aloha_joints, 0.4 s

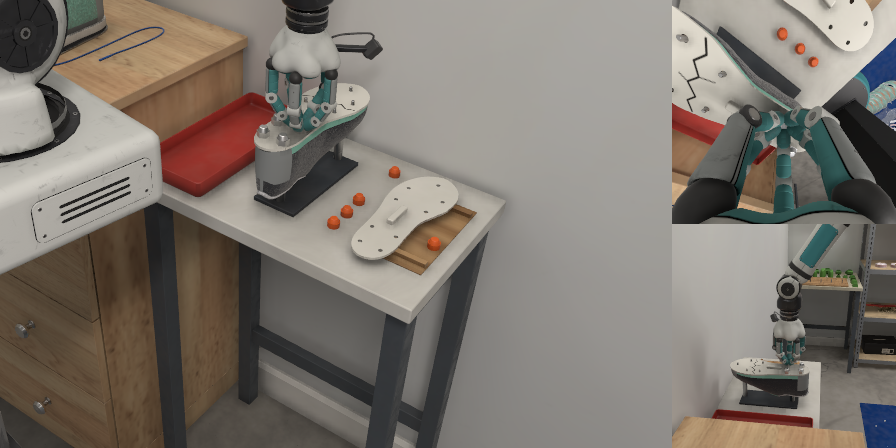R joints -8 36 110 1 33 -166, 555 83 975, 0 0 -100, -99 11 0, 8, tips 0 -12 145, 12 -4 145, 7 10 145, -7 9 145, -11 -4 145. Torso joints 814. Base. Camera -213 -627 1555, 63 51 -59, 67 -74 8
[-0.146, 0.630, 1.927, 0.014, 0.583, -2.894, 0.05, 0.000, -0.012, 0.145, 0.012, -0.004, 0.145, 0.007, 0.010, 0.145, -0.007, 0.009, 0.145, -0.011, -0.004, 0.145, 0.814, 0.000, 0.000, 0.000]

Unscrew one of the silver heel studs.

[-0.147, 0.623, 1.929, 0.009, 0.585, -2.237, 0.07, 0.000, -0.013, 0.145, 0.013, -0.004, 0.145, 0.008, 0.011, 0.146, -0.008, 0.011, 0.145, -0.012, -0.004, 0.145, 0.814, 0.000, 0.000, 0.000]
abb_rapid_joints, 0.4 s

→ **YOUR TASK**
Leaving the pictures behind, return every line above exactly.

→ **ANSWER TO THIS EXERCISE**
aloha_joints, 0.4 s

R joints -8 36 110 1 33 -166, 555 83 975, 0 0 -100, -99 11 0, 8, tips 0 -12 145, 12 -4 145, 7 10 145, -7 9 145, -11 -4 145. Torso joints 814. Base. Camera -213 -627 1555, 63 51 -59, 67 -74 8
[-0.146, 0.630, 1.927, 0.014, 0.583, -2.894, 0.05, 0.000, -0.012, 0.145, 0.012, -0.004, 0.145, 0.007, 0.010, 0.145, -0.007, 0.009, 0.145, -0.011, -0.004, 0.145, 0.814, 0.000, 0.000, 0.000]

Unscrew one of the silver heel studs.

[-0.147, 0.623, 1.929, 0.009, 0.585, -2.237, 0.07, 0.000, -0.013, 0.145, 0.013, -0.004, 0.145, 0.008, 0.011, 0.146, -0.008, 0.011, 0.145, -0.012, -0.004, 0.145, 0.814, 0.000, 0.000, 0.000]
abb_rapid_joints, 0.4 s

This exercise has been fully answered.